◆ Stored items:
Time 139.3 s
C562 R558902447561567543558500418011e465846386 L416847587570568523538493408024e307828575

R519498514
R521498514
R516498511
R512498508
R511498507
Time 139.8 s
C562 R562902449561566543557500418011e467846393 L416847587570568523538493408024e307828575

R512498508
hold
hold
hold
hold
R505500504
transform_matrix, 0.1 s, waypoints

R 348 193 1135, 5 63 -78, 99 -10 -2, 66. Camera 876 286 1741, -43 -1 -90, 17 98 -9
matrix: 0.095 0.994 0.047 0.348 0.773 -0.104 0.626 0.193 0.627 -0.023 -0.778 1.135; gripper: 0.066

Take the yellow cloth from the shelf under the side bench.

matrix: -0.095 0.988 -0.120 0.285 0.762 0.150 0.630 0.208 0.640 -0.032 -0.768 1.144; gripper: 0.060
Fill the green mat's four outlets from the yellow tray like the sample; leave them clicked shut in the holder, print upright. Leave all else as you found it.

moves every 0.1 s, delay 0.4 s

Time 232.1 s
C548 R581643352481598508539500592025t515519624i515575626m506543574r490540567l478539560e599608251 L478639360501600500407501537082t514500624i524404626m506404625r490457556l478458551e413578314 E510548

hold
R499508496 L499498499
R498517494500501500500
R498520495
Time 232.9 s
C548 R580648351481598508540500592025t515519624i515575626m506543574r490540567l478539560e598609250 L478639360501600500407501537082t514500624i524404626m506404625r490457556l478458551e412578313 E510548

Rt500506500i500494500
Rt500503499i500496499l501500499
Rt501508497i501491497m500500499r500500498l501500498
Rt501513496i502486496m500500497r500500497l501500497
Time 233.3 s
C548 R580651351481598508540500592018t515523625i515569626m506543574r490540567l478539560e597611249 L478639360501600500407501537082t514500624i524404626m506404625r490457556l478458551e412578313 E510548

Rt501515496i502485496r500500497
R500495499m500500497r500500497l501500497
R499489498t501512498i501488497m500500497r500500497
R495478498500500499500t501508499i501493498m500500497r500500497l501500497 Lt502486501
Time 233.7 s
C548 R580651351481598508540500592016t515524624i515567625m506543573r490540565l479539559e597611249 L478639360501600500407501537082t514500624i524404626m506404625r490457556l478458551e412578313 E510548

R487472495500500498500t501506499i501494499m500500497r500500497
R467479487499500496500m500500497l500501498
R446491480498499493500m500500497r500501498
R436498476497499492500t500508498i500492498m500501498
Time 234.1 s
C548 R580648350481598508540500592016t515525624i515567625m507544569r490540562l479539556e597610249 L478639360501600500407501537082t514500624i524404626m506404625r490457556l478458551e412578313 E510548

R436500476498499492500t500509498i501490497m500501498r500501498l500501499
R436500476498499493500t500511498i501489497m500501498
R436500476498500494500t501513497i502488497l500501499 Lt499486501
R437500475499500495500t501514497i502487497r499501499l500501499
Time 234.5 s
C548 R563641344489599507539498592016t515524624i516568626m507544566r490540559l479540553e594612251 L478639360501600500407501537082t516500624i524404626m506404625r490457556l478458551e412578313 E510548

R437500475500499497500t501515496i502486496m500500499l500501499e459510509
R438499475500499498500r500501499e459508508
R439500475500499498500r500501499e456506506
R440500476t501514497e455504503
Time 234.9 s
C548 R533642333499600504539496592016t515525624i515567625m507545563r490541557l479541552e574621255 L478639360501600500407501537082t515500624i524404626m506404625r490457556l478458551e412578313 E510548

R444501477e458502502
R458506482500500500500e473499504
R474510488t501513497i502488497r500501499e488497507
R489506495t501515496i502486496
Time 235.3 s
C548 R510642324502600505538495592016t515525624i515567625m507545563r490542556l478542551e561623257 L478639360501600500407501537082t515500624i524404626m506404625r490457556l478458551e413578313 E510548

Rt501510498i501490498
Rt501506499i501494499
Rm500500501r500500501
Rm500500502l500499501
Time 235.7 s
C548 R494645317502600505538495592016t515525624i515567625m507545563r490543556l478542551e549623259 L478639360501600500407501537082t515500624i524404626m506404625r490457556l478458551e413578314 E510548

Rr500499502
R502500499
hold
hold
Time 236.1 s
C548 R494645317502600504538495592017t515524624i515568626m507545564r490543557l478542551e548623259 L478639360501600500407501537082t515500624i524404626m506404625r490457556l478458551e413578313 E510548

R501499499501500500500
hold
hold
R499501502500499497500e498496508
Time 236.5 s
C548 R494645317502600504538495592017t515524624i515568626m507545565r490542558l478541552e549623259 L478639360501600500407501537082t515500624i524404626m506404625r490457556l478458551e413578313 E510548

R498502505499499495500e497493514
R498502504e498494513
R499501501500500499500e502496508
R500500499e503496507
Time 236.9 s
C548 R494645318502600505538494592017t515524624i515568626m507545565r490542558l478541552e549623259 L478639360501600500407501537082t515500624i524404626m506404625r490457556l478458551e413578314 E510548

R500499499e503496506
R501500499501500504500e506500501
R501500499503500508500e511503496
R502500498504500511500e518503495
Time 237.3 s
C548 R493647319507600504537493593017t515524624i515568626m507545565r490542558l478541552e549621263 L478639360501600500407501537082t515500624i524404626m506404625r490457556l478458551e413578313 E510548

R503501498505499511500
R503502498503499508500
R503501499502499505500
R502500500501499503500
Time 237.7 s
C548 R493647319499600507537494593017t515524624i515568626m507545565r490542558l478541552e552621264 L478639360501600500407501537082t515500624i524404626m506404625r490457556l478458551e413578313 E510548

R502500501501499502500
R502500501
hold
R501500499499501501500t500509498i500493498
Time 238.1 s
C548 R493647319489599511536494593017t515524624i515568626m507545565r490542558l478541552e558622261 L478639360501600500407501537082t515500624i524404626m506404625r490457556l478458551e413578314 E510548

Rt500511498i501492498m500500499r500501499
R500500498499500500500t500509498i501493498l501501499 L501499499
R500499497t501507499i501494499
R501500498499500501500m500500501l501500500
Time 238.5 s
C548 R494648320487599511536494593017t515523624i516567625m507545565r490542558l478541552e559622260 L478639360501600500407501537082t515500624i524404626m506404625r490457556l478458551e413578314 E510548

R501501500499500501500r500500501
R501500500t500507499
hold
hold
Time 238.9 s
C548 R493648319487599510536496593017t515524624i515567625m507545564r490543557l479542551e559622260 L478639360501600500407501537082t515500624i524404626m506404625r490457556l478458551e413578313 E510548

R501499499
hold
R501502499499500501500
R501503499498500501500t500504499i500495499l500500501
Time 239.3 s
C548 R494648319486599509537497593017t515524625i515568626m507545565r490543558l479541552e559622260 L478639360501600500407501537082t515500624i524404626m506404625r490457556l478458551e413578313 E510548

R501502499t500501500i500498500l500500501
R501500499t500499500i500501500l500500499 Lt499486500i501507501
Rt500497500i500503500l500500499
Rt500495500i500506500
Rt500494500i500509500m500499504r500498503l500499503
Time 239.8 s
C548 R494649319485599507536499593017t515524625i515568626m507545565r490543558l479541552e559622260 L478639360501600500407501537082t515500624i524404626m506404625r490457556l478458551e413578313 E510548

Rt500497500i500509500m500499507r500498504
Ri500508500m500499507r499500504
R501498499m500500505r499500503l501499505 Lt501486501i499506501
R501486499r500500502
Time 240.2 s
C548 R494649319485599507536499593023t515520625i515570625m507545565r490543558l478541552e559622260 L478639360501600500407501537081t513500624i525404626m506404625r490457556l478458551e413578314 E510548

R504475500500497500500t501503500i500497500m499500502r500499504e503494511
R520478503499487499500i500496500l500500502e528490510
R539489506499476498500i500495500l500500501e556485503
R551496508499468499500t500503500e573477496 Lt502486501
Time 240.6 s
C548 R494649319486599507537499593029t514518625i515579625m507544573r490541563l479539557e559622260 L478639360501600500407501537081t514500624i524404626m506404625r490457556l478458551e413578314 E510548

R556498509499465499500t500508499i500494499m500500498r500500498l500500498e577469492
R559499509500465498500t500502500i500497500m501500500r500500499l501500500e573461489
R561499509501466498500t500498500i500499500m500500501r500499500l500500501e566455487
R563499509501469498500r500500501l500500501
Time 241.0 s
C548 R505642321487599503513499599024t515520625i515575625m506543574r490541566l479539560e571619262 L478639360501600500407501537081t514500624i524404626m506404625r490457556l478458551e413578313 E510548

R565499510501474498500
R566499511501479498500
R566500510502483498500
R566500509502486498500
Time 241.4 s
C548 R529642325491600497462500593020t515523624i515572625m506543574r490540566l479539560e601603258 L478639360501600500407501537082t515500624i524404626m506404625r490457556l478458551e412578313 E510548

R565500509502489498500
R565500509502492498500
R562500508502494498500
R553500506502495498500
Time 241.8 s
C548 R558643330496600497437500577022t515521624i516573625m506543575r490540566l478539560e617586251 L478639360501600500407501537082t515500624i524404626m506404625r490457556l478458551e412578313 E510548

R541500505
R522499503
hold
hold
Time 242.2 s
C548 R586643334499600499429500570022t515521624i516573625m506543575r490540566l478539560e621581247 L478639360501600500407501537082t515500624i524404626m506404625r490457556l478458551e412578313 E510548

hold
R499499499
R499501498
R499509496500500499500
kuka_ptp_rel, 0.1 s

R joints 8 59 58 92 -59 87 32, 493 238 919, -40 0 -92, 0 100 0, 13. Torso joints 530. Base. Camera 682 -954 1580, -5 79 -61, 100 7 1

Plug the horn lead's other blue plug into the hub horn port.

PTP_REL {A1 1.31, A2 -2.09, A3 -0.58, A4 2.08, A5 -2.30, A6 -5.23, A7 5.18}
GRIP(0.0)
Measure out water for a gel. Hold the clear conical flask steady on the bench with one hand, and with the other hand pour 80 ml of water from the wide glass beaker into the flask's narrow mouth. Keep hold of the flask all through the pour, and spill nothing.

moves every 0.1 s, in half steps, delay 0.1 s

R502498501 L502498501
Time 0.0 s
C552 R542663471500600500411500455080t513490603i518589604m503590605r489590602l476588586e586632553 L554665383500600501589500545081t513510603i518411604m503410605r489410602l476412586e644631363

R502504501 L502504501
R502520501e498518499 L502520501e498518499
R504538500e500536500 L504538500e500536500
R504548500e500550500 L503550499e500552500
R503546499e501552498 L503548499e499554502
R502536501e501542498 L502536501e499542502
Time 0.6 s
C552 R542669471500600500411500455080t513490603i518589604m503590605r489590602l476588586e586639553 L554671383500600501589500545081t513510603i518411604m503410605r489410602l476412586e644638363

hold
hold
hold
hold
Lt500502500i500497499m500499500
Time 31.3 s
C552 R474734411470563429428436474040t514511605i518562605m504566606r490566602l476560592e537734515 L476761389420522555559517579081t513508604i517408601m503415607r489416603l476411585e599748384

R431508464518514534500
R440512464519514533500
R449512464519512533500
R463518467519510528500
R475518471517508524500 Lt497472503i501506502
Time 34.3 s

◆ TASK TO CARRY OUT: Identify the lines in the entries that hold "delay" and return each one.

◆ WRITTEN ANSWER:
moves every 0.1 s, delay 0.4 s
moves every 0.1 s, in half steps, delay 0.1 s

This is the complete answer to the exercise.